スマホに夢中になっていたと思いきや、しかと目の端で捉え続けていたのだろう。あるいは、【索敵】の警戒網をひいていたのか。即座に、だらしなく投げ出していた両足も地面につけ、椅子からも立ち上がり、臨戦態勢。……しかし武器は持たず、かわりに、机に置いてあった呼び鈴をつまみ上げた。
「おい! それ以上はやめとけ、副団長殿。
何するつもりかわからねぇが、あとほんの少しでも妙なことしやがったら、コイツを鳴らしてやるぞ」
地下牢外の仲間に知らせるための鈴……。現実ならば/その小さな鈴の音では、瞬時に知らせることなど不可能だろう。けど、ココでは可能だ、魔力か超常の力がこもったアイテムゆえに。

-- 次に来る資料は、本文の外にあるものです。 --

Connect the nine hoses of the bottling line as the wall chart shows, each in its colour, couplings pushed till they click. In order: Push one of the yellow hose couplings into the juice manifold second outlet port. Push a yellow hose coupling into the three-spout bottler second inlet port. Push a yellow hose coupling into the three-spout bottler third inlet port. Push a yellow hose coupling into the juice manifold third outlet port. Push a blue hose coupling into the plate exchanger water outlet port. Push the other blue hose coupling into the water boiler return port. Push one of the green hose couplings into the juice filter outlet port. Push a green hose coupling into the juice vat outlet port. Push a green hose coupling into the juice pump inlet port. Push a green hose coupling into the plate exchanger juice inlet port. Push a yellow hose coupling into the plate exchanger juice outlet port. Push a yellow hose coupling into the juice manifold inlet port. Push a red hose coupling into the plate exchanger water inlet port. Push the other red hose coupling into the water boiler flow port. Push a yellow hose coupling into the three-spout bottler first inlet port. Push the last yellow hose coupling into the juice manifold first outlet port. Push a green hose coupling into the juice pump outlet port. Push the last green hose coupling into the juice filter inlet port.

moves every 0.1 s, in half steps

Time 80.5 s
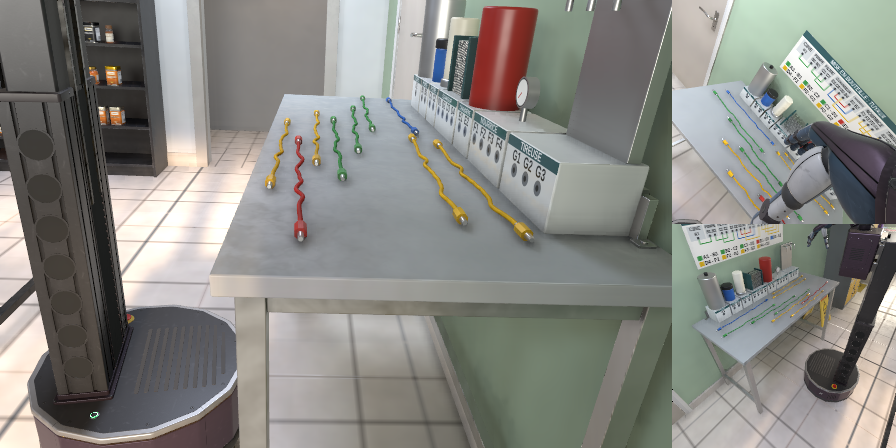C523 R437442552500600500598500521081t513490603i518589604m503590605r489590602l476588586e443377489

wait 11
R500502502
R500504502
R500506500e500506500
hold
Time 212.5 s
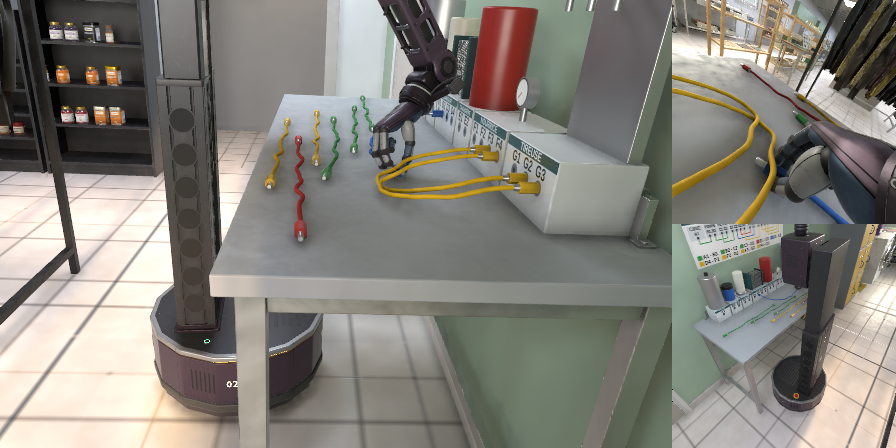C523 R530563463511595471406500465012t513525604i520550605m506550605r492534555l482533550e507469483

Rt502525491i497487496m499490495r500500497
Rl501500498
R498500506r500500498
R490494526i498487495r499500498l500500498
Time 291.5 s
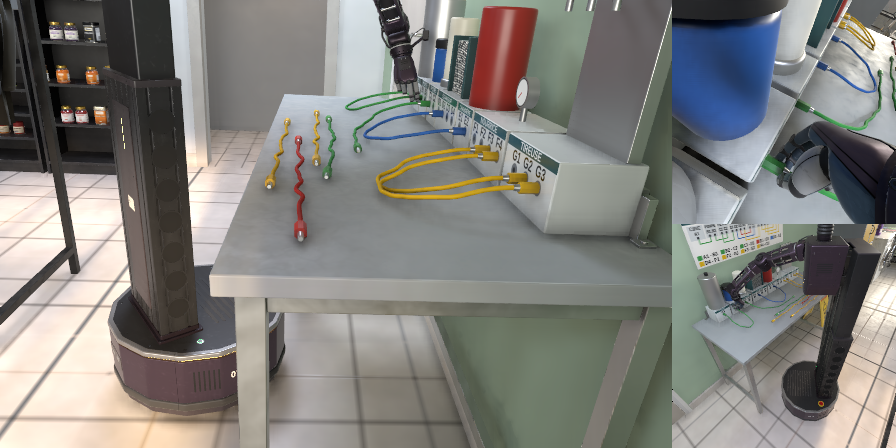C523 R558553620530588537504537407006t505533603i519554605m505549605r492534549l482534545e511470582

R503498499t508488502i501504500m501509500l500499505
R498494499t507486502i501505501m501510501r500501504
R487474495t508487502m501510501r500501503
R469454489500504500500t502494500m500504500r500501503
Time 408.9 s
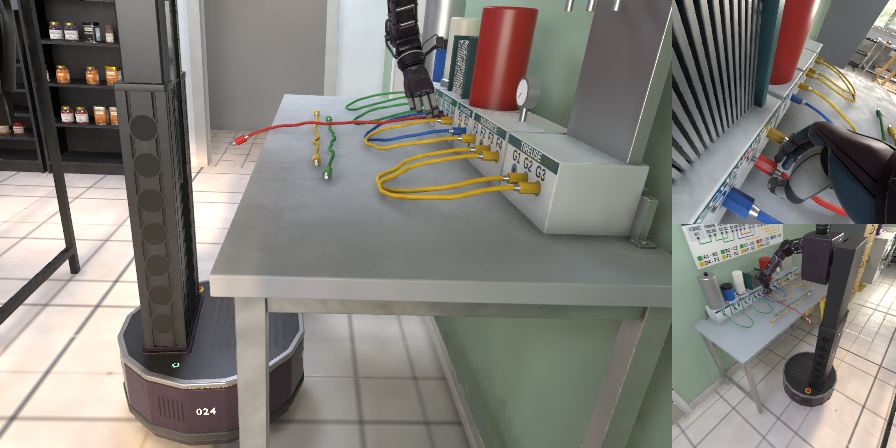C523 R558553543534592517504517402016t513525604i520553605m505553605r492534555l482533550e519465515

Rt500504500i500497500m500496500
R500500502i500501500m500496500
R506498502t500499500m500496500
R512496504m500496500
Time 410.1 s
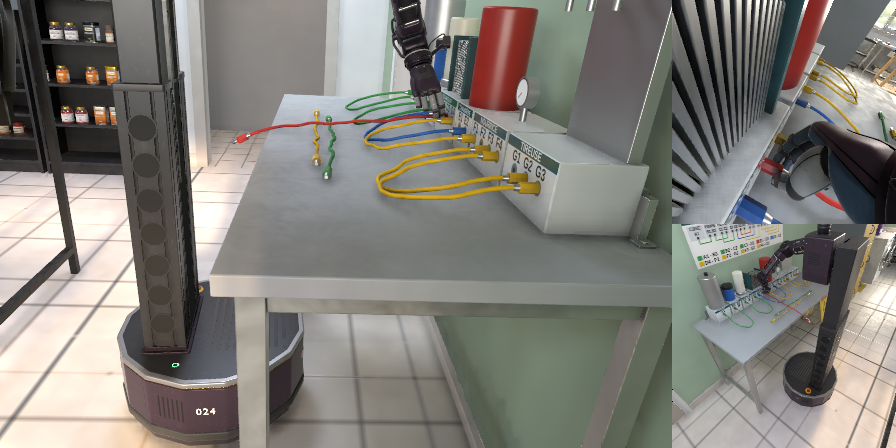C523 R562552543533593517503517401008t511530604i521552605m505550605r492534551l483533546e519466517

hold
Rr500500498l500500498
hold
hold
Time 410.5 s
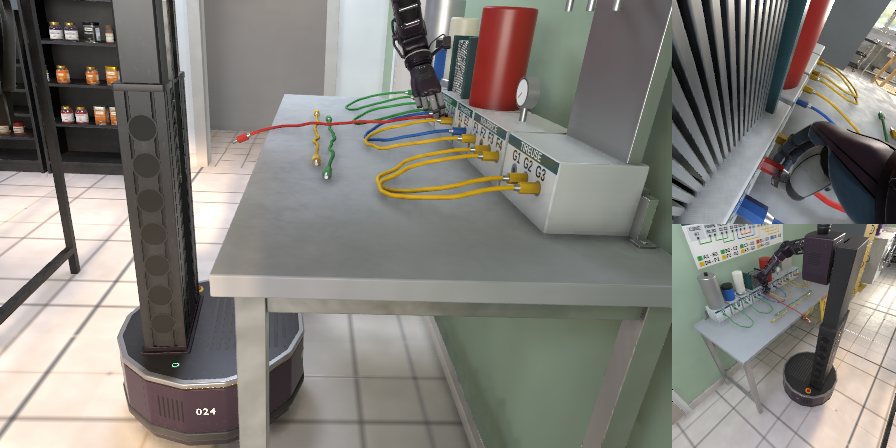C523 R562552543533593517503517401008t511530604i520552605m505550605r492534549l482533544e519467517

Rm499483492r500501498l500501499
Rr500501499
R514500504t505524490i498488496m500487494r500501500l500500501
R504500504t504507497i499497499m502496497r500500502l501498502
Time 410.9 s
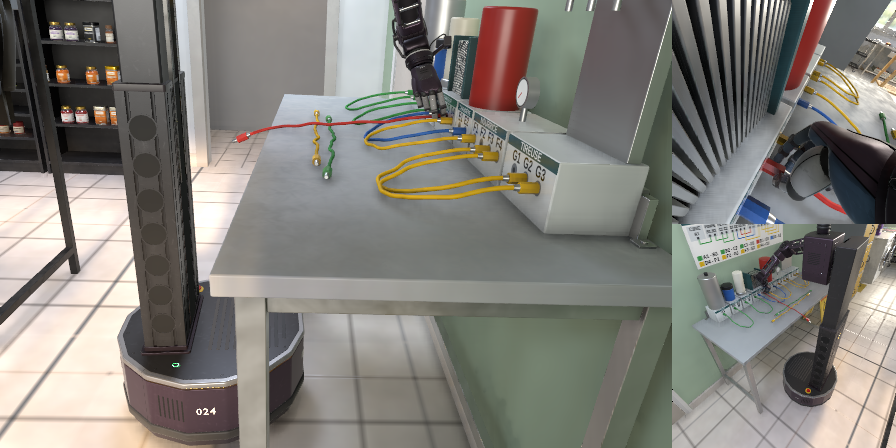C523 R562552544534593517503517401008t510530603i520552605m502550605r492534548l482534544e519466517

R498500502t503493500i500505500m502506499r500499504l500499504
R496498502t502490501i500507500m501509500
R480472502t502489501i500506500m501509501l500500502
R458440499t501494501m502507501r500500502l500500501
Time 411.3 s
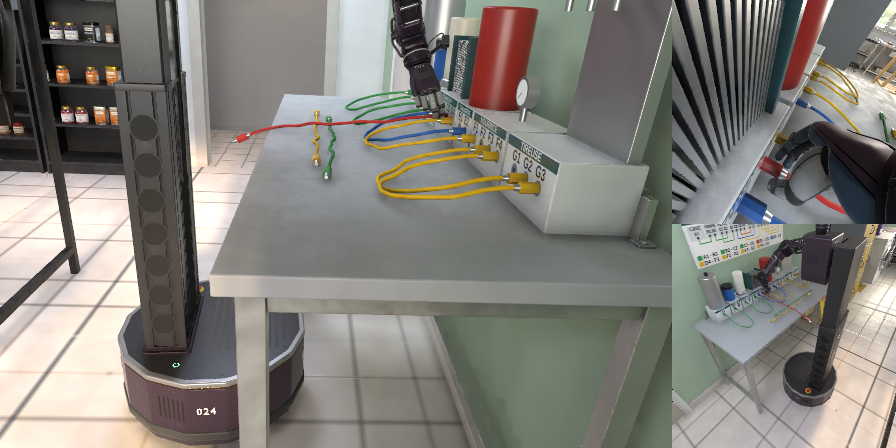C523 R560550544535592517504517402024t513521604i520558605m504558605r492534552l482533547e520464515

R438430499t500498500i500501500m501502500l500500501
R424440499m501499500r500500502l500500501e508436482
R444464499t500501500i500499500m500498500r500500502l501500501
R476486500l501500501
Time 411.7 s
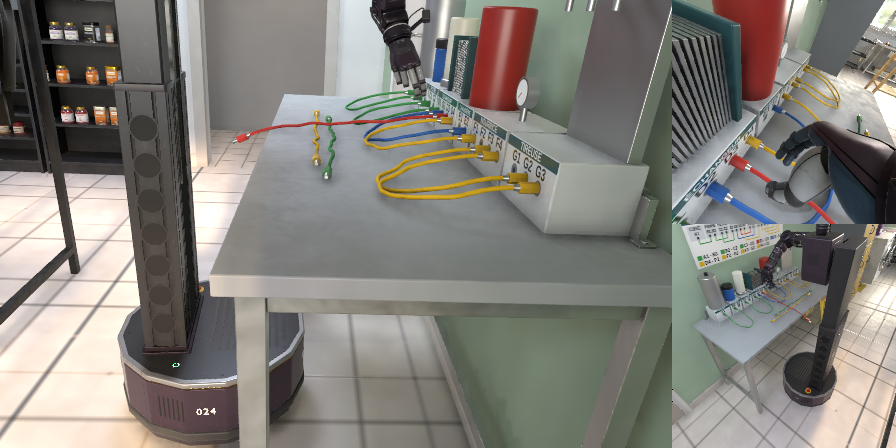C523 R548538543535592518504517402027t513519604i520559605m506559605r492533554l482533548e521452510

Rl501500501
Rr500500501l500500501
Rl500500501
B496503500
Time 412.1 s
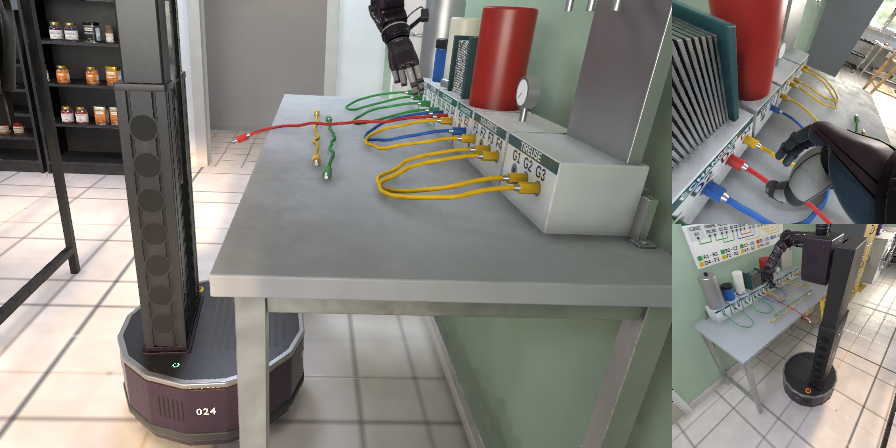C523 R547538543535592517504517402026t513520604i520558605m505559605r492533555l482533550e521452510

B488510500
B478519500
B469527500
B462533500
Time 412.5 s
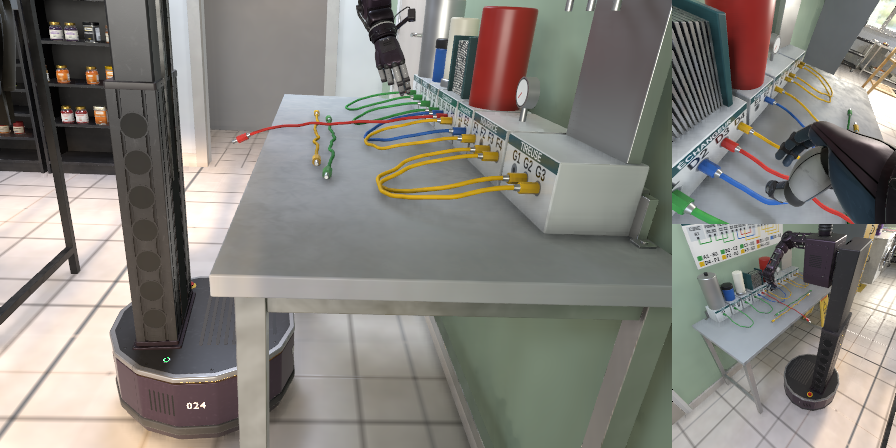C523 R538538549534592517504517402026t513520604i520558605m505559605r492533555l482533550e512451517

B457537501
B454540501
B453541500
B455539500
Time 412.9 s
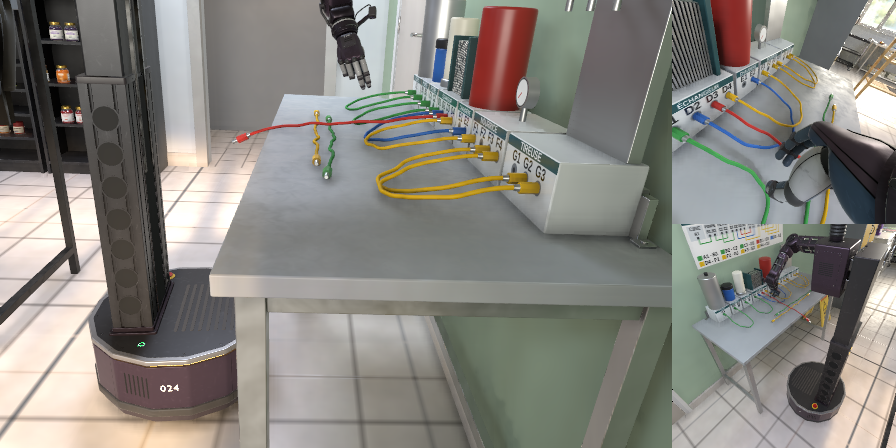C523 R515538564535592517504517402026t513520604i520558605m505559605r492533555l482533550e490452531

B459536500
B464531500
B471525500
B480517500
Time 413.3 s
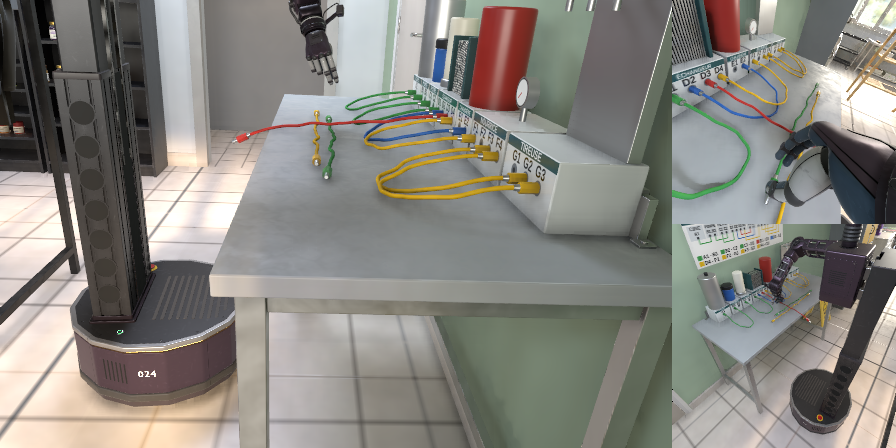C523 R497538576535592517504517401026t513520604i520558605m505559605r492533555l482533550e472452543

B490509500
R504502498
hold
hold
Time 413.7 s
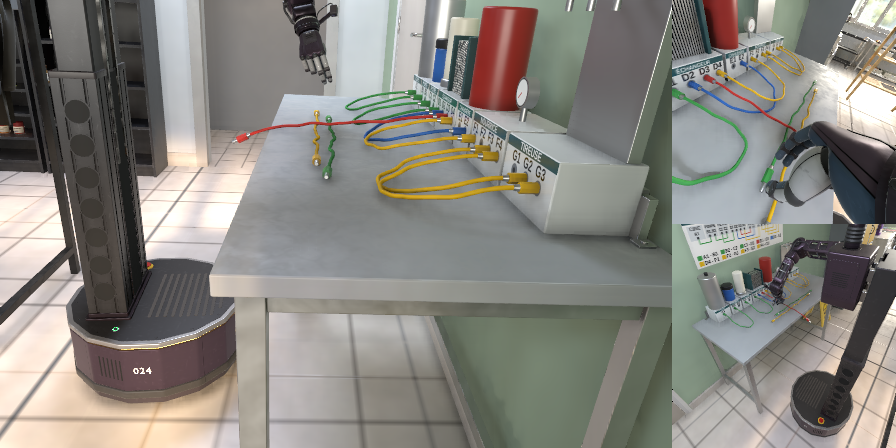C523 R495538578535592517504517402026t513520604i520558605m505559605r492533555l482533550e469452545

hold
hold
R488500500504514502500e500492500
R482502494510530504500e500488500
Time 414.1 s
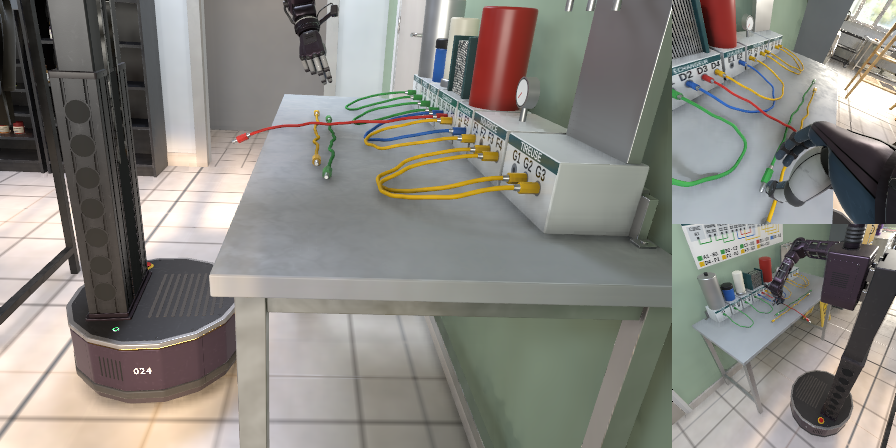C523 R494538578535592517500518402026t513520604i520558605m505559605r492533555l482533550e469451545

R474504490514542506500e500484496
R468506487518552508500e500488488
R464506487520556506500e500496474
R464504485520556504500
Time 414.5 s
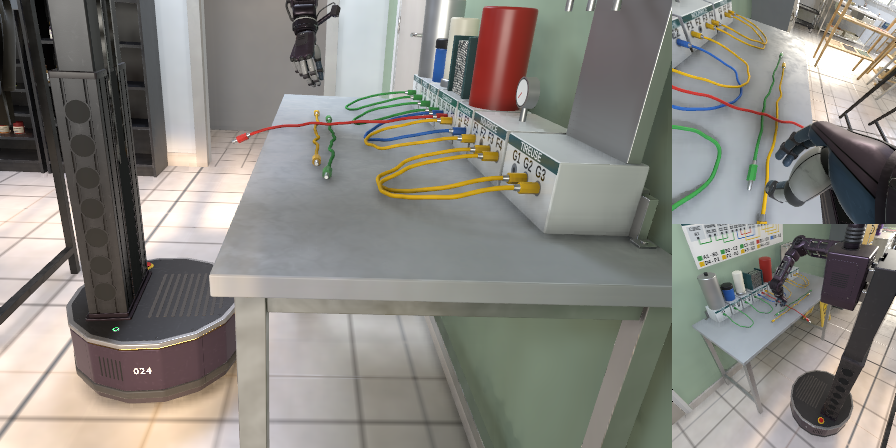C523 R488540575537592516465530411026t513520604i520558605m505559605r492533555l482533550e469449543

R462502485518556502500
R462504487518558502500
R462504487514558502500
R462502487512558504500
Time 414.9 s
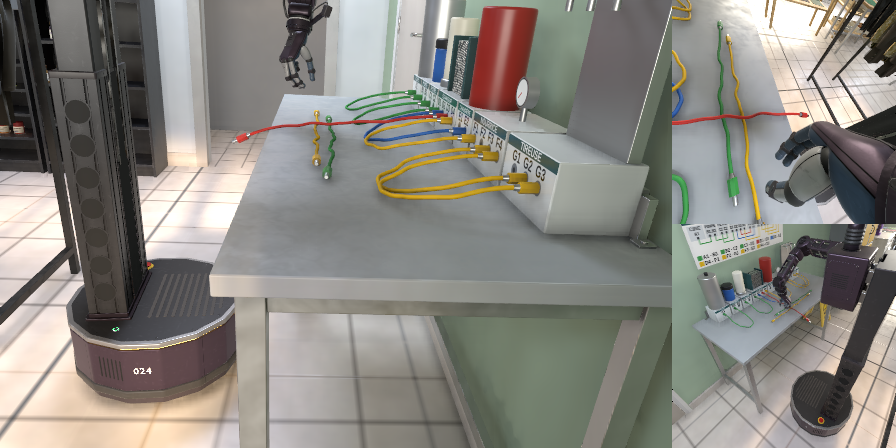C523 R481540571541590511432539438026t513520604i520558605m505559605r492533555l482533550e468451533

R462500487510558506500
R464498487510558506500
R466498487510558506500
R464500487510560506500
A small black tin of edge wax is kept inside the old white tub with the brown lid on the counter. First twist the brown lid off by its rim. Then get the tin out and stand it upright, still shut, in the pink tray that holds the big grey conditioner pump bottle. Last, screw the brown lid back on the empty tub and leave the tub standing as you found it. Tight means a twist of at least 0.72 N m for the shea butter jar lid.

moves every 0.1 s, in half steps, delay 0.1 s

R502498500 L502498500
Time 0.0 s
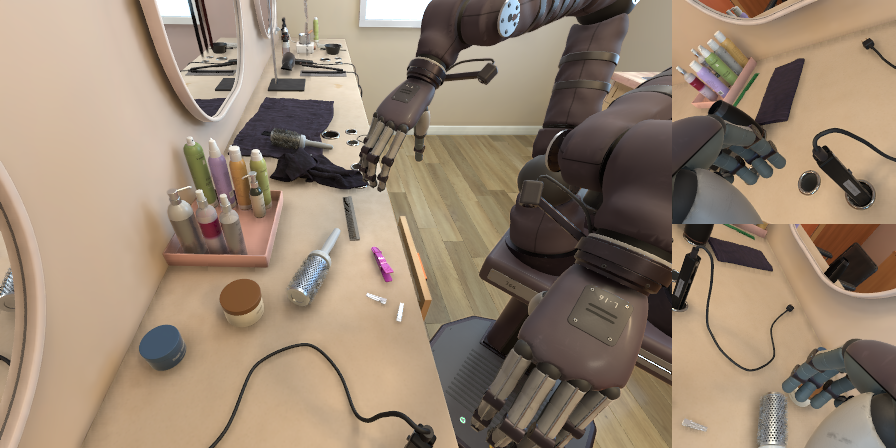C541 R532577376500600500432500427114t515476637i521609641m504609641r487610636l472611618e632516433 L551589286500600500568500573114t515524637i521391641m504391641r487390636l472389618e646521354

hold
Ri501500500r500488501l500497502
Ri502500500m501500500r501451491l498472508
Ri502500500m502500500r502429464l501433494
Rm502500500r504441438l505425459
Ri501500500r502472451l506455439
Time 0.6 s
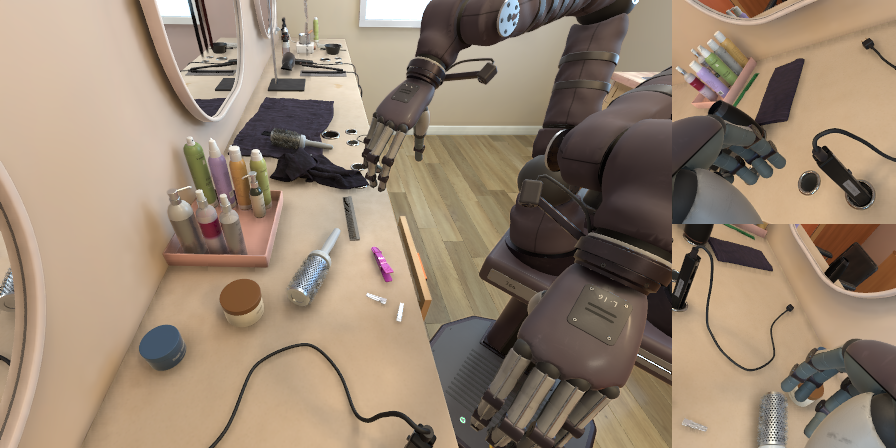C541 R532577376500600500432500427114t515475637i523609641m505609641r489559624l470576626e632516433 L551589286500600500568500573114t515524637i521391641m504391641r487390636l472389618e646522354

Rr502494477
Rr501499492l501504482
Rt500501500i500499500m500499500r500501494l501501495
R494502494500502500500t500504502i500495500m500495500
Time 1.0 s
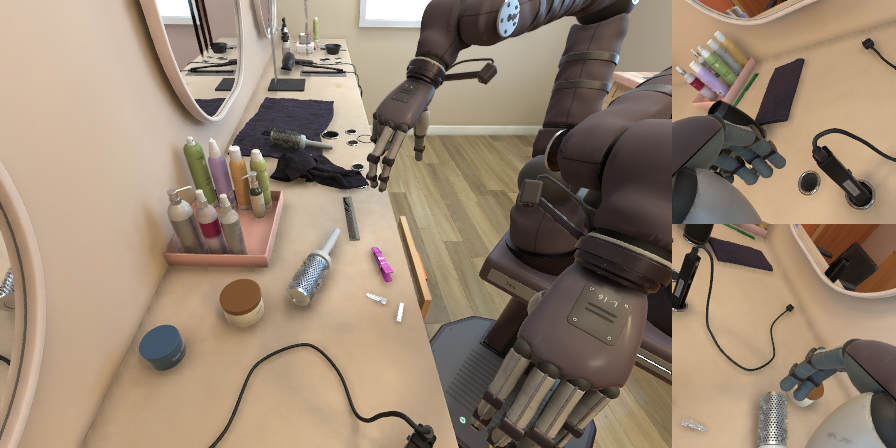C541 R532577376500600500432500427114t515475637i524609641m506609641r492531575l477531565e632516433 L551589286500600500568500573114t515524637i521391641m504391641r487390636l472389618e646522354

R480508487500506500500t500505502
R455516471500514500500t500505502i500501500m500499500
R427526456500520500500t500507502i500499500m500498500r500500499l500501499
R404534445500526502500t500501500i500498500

「コイツがひと吠えしても、同じだ。そんでもって、その鉄格子にも同じようなもんがついてるからな。一定以上の衝撃を受けると、鳴るように仕掛けたもんがな」
その脅しにゴクリ……内心で唾を飲み込むも、おくびにもださず。
代わりに強気に―――笑ってみせた。
「あら、そうなの―――」
そして、ためらうことなく、とあるコマンドを押した。
看守は、私のためらいの無さに少しばかり眉をひそめるも、宣言通り死刑宣告を奏でようとした。
しかし―――…… 息を飲まれた。
唖然と、目をあらん限りに丸くしながら、私を注視した。……正確には、私の姿に/ありえざる光景に。
数拍の静止の後、ようやく我を取り戻すと、
「―――おい、そいつはいったい……なんのつもりだい?」
「別に、少し……暑かったから」
何事でもないと、肩にかかっていた髪を……フワリ、梳き払った。
すると―――ゴクリ。かすかなはずの喉の鳴る音が、看守からきこえてきた。
作戦成功、充分に効果あり……。ニヤリとほくそ笑む。コレは『戦い』だと意識を集中させることで、羞恥心を圧殺した。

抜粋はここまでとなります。